Harvard economist Kenneth Rogoff has admitted that his infamous 2018 prediction, that Bitcoin (BTC) was more likely to be worth $100 than $100,000 in ten years, was spectacularly wrong.

Writing on X, Rogoff acknowledged that he underestimated the OG cryptocurrency’s resilience, citing “sensible regulation never arriving,” its role in the global underground economy, and people in authority themselves holding crypto despite conflicts of interest.

From $100 Call to $124K Reality

The admission comes just days after Bitcoin set a new all-time high price above $124,000 on August 14, flipping Google’s market capitalization in the process. Rogoff’s climbdown has rekindled debate between critics and supporters alike over the gulf between academia and the real-world trajectory of digital assets.

Back in January 2018, the former IMF chief economist told CNBC’s Squawk Box:

“I think Bitcoin will be worth a tiny fraction of what it is now if we’re headed out 10 years from now,” the Harvard professor said. “I would see $100 as being a lot more likely than $100,000 ten years from now.”

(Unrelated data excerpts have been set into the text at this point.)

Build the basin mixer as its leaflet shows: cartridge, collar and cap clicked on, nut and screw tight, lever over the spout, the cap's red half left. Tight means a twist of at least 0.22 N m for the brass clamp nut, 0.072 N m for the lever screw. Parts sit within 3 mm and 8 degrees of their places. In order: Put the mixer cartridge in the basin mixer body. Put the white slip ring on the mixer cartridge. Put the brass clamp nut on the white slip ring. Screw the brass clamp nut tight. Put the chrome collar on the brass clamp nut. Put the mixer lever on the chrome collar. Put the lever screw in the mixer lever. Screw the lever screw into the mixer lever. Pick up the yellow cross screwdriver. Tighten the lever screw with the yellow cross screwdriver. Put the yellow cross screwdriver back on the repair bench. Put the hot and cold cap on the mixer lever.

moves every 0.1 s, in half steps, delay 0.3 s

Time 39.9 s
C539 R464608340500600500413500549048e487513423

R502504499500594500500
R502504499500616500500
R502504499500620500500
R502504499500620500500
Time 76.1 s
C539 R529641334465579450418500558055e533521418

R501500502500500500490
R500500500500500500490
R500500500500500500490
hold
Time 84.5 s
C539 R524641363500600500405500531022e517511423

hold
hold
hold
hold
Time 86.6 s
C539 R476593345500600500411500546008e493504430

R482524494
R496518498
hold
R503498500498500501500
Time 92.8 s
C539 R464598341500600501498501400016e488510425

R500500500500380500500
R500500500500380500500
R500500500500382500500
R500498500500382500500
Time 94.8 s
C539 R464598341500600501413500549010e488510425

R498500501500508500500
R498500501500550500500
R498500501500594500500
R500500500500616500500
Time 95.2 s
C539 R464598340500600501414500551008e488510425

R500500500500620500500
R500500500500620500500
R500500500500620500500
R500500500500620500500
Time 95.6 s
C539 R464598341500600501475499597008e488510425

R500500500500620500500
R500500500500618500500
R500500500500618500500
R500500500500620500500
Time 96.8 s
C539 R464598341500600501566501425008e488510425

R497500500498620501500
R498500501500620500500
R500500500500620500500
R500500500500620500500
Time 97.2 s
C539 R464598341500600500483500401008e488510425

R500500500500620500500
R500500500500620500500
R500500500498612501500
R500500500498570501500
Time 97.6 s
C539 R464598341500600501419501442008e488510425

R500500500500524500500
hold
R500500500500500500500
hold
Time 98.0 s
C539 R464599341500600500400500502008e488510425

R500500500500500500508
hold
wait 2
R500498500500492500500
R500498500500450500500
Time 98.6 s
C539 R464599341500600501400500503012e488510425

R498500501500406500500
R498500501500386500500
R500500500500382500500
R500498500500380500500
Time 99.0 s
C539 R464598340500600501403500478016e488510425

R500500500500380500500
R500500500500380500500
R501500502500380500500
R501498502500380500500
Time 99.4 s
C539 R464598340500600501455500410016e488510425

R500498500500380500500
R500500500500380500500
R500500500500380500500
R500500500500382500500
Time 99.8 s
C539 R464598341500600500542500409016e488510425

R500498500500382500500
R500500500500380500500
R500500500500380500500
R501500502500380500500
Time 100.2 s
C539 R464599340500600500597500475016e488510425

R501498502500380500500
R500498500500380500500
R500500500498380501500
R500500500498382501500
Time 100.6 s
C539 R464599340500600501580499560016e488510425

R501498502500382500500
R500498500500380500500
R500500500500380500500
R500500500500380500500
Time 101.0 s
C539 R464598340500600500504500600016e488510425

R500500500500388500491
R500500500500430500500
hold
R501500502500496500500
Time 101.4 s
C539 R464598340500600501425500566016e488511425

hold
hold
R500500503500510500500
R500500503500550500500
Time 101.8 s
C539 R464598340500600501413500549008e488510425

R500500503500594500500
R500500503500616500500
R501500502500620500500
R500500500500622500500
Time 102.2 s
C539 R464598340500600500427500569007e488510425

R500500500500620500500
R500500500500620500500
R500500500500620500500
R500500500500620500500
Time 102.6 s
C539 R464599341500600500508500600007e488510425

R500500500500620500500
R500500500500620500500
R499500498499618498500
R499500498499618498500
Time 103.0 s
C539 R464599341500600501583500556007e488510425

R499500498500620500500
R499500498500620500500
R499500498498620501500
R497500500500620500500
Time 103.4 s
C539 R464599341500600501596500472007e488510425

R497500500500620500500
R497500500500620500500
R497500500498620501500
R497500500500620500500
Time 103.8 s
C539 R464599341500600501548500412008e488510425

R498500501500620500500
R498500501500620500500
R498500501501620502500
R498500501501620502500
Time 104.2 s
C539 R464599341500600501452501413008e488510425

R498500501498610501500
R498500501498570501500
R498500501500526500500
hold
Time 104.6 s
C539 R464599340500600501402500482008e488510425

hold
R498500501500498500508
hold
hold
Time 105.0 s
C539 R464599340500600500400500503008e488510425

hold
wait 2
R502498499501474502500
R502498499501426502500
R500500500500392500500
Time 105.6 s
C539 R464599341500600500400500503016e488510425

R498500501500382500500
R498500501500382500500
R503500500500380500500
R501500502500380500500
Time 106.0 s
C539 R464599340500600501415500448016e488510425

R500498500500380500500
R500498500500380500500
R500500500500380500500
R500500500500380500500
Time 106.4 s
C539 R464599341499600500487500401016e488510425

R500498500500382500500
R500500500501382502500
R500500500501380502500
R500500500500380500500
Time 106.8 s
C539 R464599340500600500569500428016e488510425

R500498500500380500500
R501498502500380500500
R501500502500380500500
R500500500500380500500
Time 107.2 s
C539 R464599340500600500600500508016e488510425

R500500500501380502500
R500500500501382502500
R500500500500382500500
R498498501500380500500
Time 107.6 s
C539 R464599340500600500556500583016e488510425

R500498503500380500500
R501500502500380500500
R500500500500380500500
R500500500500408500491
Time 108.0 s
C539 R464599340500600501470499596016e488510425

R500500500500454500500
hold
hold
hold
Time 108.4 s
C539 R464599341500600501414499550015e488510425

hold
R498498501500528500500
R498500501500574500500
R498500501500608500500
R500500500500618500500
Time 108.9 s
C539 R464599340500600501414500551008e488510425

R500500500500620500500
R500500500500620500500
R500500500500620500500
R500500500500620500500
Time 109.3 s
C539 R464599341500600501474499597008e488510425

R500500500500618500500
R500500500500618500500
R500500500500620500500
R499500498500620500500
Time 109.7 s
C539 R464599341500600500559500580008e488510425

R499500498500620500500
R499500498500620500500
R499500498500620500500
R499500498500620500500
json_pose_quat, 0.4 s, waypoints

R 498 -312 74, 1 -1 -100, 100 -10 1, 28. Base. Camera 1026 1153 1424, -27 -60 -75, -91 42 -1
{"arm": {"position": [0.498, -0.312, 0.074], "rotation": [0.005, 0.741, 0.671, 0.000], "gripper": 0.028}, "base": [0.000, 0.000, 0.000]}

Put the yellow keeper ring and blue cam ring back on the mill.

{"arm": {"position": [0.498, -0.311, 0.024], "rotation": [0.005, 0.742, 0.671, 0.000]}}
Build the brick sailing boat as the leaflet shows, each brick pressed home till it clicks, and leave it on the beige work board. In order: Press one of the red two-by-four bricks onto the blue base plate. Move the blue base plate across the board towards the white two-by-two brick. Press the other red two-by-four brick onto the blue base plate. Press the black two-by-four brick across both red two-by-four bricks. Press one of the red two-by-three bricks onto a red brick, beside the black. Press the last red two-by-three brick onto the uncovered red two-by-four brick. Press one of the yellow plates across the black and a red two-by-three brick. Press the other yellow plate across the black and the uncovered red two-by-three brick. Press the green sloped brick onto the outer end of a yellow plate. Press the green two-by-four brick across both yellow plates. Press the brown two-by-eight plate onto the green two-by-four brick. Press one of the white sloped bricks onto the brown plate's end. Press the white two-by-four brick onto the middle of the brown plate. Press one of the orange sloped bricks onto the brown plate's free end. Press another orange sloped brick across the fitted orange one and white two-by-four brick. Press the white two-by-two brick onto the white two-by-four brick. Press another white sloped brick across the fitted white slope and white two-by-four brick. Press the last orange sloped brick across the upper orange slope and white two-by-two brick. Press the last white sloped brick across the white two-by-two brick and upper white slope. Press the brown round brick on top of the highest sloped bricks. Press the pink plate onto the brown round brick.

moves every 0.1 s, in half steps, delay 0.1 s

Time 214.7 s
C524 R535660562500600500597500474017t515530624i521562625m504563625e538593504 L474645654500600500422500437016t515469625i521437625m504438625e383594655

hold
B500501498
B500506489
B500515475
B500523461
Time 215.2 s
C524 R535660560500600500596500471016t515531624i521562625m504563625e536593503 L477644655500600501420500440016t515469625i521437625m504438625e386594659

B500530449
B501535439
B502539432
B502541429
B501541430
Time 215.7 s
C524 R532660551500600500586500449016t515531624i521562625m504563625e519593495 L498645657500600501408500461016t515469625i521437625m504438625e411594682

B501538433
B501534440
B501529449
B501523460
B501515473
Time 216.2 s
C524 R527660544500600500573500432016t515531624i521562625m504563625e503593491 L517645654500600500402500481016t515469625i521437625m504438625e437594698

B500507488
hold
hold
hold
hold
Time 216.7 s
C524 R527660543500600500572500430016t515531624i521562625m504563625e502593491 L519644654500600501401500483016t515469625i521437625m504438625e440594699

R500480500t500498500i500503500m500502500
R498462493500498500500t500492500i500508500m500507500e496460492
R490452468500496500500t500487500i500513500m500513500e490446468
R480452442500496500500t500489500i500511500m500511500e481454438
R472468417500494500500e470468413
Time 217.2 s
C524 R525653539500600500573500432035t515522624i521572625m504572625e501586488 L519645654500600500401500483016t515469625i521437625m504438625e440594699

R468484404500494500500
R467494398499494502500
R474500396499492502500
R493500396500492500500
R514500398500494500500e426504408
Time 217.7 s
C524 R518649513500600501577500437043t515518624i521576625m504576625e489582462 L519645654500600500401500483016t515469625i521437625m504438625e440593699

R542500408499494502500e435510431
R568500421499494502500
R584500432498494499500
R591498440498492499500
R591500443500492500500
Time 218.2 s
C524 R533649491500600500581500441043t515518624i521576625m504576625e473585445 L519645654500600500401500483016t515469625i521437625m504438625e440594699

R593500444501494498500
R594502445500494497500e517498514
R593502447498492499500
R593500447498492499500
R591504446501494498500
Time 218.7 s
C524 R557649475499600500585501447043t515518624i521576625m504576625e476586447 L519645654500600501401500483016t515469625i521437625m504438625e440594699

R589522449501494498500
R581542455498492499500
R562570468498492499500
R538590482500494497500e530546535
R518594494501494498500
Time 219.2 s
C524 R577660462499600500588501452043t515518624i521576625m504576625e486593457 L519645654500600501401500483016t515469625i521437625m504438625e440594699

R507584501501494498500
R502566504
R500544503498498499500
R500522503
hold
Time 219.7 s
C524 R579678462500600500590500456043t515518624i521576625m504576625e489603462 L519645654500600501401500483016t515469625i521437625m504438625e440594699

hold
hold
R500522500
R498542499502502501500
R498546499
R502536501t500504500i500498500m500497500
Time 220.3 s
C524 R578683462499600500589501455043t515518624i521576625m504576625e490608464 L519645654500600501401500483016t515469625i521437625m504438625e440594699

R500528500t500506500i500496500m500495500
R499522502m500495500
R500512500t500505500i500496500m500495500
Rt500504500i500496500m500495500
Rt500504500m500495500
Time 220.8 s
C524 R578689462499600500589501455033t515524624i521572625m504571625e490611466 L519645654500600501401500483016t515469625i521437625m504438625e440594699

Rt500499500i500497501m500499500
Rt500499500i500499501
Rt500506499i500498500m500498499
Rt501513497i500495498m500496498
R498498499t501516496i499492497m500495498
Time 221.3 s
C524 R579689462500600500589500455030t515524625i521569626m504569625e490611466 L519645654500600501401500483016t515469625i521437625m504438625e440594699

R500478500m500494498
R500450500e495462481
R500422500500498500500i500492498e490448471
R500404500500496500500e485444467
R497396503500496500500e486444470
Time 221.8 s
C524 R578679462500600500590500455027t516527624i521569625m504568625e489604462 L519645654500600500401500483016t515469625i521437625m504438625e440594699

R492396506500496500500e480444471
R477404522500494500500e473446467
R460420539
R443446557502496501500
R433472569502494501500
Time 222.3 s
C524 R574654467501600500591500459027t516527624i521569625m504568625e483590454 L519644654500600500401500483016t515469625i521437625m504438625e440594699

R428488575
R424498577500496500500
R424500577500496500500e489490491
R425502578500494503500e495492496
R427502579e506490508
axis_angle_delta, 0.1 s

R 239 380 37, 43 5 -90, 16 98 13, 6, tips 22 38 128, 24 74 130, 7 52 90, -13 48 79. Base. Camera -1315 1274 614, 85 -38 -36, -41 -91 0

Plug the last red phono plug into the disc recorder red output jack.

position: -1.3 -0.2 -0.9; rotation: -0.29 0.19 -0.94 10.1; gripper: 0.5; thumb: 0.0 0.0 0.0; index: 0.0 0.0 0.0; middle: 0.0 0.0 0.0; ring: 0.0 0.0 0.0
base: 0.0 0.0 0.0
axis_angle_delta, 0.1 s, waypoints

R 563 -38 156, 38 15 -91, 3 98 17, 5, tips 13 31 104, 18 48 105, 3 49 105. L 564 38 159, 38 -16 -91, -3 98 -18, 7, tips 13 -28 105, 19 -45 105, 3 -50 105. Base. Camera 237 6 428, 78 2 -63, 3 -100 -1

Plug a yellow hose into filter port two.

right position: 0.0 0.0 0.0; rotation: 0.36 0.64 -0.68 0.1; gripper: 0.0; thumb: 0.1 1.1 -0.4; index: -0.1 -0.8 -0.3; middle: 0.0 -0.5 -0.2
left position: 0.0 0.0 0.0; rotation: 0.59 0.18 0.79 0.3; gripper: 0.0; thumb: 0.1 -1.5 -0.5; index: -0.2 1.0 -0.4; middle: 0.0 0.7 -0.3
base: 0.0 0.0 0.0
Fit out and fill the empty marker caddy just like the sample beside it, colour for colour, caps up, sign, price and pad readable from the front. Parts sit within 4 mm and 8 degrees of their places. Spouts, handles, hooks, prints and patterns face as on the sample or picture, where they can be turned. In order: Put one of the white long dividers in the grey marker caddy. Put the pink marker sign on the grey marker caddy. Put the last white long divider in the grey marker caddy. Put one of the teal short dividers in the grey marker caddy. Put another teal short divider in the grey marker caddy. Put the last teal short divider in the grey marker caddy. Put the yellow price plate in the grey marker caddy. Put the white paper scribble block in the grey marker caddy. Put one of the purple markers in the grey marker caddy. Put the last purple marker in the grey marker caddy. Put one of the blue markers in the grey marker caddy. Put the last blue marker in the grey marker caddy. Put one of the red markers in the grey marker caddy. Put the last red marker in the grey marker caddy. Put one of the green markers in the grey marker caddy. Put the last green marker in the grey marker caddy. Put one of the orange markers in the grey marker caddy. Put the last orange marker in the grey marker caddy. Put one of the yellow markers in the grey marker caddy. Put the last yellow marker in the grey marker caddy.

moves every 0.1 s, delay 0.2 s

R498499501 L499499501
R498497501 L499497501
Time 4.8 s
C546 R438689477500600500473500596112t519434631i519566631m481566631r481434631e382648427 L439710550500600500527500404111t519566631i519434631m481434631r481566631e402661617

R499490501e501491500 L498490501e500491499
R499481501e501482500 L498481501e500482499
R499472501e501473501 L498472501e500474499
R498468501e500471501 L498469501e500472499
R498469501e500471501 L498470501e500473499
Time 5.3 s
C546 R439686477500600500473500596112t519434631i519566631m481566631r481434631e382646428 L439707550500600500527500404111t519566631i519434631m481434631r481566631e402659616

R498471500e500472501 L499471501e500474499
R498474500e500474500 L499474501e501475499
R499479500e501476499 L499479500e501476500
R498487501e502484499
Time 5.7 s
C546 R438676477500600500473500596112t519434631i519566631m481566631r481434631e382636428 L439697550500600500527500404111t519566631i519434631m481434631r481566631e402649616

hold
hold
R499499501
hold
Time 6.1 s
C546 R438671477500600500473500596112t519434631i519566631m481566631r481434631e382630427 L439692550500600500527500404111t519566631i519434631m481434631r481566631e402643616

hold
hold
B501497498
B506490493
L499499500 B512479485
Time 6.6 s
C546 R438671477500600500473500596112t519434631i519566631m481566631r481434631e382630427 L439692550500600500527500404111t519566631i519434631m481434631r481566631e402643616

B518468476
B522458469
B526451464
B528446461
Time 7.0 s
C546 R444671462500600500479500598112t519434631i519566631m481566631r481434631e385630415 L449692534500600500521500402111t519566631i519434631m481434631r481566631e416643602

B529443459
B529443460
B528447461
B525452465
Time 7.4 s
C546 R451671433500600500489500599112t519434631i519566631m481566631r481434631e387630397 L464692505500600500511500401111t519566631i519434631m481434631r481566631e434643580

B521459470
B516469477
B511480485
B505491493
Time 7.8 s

He claimed that the asset’s “actual uses as a transaction vehicle” were negligible outside of money laundering and tax evasion. He also insisted that regulation would eventually crush the cryptocurrency’s value. At the time, BTC was trading around $11,200 and was still reeling after dumping from its December 2017 peak near $19,000.

Now, in 2025, with Bitcoin well above the $100,000 mark Rogoff had insisted the asset would never reach, his prediction is being ridiculed across social media.

Analyst Bit Paine compared his mistake to a marine biologist mistaking a blue whale for weighing 200 pounds. Bitcoin proponent Robert Breedlove also came in hot, dismissing the professor outright, saying he never cared for his opinion then and still doesn’t now.

However, others, like Columbia lecturer Omid Malekan, argued Rogoff’s misstep was a reflection of the wider “innovator’s dilemma” in academia, where reputational risk, institutional bias, and the lack of technical background may leave many economists unsuited to understand the importance of Bitcoin.

Austin Campbell, a former JPMorgan executive, went further in a thread the same day, calling Rogoff “the single worst situated person in the entire world to understand the value of Bitcoin,” citing his privileged access to stable institutions and the dollar-based system.

Meanwhile, economist Jan Wüstenfeld highlighted that Bitcoin’s appeal stems not from tax evasion as Rogoff had insinuated, but from systemic inflation, monetary expansion, and rising global debt loads.

Market Outlook

Bitcoin’s price has retreated since last week’s all-time high, slipping 7.3% over the past seven days to trade at $112,639 as of August 20.

The decline follows profit-taking after its record run, though the asset remains up 86% year-on-year. In the last 24 hours, BTC dipped 2.1% within a range of $112,500 to $115,000, with short-term weakness contrasting its broader bullish trajectory.